⚠  MOCKUP ONLY — This site is not yet functional. All data shown is illustrative and not real.
F Failing

Safety Report

Falcon 40B Instruct

TII · 40B parameters · evaluated 2024-11-20

This model failed our safety evaluation. It poses serious risks and should not be deployed without extensive additional safeguards.

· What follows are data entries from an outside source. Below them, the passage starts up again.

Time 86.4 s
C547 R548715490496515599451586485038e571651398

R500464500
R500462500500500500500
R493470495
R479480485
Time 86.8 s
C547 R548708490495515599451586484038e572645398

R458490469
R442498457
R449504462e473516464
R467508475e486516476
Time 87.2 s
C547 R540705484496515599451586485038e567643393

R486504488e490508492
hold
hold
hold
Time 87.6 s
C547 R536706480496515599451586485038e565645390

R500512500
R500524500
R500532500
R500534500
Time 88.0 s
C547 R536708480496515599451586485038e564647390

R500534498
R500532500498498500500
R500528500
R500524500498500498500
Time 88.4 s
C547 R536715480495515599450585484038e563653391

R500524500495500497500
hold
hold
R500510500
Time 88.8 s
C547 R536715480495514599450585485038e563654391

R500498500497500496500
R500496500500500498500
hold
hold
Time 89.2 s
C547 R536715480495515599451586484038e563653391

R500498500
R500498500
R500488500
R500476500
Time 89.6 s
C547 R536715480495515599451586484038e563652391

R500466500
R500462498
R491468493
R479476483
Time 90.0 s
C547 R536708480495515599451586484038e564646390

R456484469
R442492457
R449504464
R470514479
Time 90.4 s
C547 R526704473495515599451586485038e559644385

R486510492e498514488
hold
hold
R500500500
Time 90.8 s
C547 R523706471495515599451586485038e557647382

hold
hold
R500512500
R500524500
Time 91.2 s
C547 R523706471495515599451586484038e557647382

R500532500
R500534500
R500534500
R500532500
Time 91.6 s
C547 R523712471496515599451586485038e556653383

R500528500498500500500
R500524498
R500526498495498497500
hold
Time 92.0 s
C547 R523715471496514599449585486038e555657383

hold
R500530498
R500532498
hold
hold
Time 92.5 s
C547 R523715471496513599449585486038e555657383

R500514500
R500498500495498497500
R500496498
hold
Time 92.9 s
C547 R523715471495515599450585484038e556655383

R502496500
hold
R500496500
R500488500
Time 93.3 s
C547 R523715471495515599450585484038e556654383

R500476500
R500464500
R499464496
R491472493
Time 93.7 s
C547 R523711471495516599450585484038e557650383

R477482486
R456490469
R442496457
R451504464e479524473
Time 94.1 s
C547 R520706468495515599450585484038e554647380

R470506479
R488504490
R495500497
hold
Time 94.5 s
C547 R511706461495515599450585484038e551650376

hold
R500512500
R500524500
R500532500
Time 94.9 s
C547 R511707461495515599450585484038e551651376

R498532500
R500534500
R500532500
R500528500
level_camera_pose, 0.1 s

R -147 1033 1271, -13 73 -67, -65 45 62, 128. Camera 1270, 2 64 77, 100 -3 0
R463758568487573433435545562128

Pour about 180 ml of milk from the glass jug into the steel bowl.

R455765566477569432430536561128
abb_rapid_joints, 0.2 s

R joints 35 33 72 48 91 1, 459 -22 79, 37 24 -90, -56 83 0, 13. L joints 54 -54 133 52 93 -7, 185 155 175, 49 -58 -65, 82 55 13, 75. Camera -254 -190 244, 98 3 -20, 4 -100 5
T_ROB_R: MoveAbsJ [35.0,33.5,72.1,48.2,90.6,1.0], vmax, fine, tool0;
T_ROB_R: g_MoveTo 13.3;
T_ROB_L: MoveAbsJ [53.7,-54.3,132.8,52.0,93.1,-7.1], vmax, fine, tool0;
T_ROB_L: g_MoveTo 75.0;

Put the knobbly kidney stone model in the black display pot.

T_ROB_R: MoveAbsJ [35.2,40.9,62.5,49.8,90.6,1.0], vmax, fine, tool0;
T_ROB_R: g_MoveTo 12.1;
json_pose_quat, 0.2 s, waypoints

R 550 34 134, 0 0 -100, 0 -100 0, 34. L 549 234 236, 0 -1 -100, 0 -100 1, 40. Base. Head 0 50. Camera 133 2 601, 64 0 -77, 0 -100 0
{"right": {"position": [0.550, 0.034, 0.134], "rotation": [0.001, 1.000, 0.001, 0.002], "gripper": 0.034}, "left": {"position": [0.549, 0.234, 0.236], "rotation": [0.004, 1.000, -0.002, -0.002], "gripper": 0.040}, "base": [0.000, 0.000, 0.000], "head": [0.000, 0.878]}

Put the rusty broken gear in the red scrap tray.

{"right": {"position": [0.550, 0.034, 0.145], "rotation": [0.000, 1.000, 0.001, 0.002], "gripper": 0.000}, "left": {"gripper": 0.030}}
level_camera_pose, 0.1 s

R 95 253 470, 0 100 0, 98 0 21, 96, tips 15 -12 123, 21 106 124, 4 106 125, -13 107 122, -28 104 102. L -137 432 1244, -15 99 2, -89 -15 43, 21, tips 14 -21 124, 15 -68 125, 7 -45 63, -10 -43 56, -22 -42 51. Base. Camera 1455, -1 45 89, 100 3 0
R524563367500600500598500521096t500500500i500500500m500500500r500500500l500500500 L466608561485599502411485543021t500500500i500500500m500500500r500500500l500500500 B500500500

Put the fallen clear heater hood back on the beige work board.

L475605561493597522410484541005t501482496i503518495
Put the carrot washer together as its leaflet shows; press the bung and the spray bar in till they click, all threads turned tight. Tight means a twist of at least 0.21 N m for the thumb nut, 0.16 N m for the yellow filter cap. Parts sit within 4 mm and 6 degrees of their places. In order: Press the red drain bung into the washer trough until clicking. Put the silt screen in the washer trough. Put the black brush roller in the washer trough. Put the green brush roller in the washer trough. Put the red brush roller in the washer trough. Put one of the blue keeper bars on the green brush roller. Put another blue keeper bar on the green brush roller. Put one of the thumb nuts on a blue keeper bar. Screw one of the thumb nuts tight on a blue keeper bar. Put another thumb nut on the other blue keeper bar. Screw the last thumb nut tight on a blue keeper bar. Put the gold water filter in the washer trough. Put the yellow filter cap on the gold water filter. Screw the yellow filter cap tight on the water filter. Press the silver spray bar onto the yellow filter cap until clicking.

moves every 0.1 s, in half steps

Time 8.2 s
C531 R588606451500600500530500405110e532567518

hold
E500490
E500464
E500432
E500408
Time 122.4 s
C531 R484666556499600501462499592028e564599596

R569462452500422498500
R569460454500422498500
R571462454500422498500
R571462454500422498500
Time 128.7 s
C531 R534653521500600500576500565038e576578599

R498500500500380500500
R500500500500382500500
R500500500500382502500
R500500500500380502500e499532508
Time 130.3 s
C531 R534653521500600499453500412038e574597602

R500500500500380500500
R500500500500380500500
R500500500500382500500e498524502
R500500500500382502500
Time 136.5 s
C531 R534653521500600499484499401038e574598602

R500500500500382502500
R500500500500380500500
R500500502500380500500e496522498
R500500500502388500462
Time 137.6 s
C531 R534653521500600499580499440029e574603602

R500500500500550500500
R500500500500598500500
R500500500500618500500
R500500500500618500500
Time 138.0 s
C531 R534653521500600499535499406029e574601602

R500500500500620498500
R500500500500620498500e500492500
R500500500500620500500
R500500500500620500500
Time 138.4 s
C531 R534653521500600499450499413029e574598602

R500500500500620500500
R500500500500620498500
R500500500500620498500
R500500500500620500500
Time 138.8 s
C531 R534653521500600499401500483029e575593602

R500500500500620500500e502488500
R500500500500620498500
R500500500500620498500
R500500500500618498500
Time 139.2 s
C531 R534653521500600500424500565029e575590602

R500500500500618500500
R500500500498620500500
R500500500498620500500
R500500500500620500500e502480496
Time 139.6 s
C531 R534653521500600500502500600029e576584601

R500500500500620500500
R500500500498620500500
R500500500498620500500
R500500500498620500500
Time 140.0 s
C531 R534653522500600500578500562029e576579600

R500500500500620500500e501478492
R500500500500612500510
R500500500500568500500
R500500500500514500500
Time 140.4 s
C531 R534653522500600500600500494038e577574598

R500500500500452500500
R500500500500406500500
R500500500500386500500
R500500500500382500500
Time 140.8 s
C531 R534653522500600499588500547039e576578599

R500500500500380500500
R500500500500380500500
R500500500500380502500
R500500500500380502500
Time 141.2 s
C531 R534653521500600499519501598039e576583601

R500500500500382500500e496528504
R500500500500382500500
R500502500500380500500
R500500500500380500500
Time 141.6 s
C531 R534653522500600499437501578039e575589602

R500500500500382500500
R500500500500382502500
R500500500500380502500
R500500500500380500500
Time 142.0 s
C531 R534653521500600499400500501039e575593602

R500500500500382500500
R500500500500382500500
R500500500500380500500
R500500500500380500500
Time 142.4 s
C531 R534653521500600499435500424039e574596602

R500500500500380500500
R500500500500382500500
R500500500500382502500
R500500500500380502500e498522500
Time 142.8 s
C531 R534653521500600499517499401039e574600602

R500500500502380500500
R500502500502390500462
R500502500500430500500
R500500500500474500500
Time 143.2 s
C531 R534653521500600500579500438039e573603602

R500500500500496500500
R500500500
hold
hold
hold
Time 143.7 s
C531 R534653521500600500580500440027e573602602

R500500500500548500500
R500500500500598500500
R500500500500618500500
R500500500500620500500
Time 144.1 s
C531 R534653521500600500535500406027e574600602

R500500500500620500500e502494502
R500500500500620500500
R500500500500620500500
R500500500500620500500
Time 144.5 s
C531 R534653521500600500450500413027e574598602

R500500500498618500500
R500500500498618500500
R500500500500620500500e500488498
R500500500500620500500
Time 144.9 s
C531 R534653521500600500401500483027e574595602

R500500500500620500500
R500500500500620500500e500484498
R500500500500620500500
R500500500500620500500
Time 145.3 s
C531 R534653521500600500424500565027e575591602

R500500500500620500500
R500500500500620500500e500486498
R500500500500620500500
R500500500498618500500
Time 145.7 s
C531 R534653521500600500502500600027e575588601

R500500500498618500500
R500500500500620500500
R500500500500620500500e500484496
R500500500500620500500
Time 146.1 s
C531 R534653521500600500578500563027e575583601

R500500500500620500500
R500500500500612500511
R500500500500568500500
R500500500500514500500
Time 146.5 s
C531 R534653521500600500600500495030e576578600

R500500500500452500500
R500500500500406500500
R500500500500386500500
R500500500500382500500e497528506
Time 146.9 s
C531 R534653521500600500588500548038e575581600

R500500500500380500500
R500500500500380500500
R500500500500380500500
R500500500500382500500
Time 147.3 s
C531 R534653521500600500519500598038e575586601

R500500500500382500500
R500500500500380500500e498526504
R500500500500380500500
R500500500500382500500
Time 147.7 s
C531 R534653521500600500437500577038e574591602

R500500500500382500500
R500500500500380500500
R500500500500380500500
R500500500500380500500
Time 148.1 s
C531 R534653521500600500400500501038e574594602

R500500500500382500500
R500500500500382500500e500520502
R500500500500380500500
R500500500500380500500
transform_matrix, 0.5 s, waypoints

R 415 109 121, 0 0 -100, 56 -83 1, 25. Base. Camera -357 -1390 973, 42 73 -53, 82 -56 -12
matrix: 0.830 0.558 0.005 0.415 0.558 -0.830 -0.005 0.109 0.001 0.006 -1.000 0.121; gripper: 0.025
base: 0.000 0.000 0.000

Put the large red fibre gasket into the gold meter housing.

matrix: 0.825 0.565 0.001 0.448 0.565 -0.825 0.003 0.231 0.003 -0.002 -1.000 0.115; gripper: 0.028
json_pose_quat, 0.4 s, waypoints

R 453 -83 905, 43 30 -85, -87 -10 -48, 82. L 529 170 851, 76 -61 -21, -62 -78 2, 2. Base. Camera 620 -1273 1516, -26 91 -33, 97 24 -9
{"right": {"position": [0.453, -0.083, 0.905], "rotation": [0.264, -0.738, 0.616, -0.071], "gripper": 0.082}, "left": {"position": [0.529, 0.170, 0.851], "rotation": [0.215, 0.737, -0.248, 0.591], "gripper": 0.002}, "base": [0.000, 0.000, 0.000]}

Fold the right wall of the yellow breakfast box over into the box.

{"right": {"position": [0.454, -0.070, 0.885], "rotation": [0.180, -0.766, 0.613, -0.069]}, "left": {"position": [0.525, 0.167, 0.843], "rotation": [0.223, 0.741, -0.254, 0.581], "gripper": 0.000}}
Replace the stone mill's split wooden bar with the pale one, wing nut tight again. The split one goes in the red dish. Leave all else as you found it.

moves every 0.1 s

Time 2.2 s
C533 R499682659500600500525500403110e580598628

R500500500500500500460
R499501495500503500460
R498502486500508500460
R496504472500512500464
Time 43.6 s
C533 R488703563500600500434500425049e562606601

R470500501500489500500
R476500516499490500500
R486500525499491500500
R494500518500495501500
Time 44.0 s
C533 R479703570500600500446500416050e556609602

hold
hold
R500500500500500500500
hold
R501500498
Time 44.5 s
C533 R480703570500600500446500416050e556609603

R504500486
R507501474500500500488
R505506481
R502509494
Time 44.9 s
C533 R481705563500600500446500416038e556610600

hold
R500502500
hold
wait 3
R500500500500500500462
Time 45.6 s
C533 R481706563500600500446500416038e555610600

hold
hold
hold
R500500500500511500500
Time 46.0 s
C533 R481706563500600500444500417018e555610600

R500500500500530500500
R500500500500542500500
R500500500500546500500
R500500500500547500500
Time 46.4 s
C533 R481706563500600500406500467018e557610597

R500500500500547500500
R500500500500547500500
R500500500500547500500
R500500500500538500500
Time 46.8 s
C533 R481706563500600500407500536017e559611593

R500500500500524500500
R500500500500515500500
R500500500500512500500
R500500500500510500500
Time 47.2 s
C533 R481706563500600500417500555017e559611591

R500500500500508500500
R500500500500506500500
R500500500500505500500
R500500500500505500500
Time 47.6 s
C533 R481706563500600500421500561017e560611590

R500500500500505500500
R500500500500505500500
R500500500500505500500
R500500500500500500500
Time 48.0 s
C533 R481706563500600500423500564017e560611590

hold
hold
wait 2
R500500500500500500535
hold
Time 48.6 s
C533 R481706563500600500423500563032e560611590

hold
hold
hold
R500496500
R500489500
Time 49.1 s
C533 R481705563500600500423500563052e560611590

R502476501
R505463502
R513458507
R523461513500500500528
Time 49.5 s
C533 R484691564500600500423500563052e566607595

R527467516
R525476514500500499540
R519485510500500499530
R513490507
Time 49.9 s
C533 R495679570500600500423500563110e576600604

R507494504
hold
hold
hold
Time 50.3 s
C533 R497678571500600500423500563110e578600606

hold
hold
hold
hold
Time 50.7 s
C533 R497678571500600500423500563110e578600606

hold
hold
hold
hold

Refuses to produce harmful content 58

Harmful outputs

Treats all groups equally 52

Bias & fairness

Tells the truth, even when it's unpopular 49

Honesty

Can't be used as a weapon 57

Weapons risk

Evaluation runs

This rating is based on 2 independent runs submitted by community contributors. Because AI evaluation has inherent variability, multiple contributors run the same benchmarks and the published score is a weighted average — full-precision runs carry more weight than quantised ones.

Contributor Score Weight
alice_k 82 B 40%
bob_ml 86 B 60%
Weighted average 54 F 100%

Detailed results

F Failing

Refuses to produce harmful content

58 / 100

We tested whether the model can be pushed into producing dangerous, abusive, or otherwise harmful content — through direct requests, creative framing, and adversarial prompting.

Benchmark Score Grade
AgentHarm

Asks the model to assist with cybercrime, harassment, misinformation, and fraud as an autonomous agent. Measures refusal rate.

94 A
FORTRESS

500 expert-crafted adversarial prompts targeting national security, extremism, and mass-casualty scenarios.

88 B
StrongREJECT

A suite of jailbreak attempts designed to bypass safety training. Measures how reliably the model holds its ground.

96 A
b3 (Backbone Breaker)

Tests for data exfiltration, prompt injection, output manipulation, and policy bypass in agentic settings.

86 B
XSTest

Pairs genuinely unsafe requests with superficially similar but safe ones. Checks the model doesn't over-refuse legitimate queries.

91 A
F Failing

Treats all groups equally

52 / 100

We measured whether the model treats people differently based on who they are — their gender, ethnicity, religion, age, or profession — both in how it answers questions and in the text it generates.

Benchmark Score Grade
BBQ

Bias Benchmark for QA. Presents ambiguous questions where the correct answer is "unknown," then checks whether the model resorts to stereotypes instead.

82 B
BOLD

Gives the model open-ended prompts about people from different demographic groups and analyses the sentiment and content of completions for systematic differences.

78 C
StereoSet

Presents sentence-completion tasks where one option reinforces a stereotype and another doesn't. Measures how often the model picks the stereotyped option.

80 B
F Failing

Tells the truth, even when it's unpopular

49 / 100

We checked whether the model tells the truth under pressure — when users disagree with it, when the correct answer is unpopular, or when it's being manipulated into agreement.

Benchmark Score Grade
Sycophancy Eval

Asks the model a question, then has a simulated user push back. Measures how often the model abandons a correct answer to please the user.

79 C
MASK

Asks the model to state its position on a topic, then challenges it. Measures whether it contradicts its own stated beliefs under social pressure.

85 B
MakeMePay

Attempts to manipulate the model into endorsing financial scams and coercive requests through social engineering. Measures resistance.

86 B
AbstentionBench

Asks 20 categories of inherently unanswerable questions. Checks whether the model refuses appropriately rather than confabulating a confident answer.

81 B
CoCoNOT

1,001 prompts the model should decline. Distinguishes harmful noncompliance from appropriate refusal of unreasonable requests.

79 C
F Failing

Can't be used as a weapon

57 / 100

We tested whether the model can be prompted to help build weapons or attack systems — from cyberattacks to biological and chemical threats. Scores are inverted: a high score means the model refused or lacked the knowledge to assist.

Benchmark Score Grade
WMDP

Weapons of Mass Destruction Proxy. Multiple-choice questions probing hazardous knowledge in biosecurity, chemical security, and nuclear/radiological domains.

87 B
CYBERSECEVAL 3

Evaluates cybersecurity risks the model poses to users, developers, and third parties — including vulnerability exploitation and insecure code generation.

82 B
3CB (Catastrophic Cyber Capabilities)

Assesses whether the model can function as an autonomous cyber-offense agent — planning, executing, and covering up attacks on digital infrastructure.

80 B
CVEBench

Uses 40 real-world CVEs (known software vulnerabilities). Tests whether the model can discover and exploit them when prompted.

83 B
Methodology note. All benchmarks are run via the Inspect AI evaluation framework. Scores are normalised to 0–100 where 100 is the safest possible result. For capability-oriented evals (e.g. CVEBench, 3CB), scores are inverted: a model that cannot exploit a vulnerability scores higher. Raw logs for each run are available on request.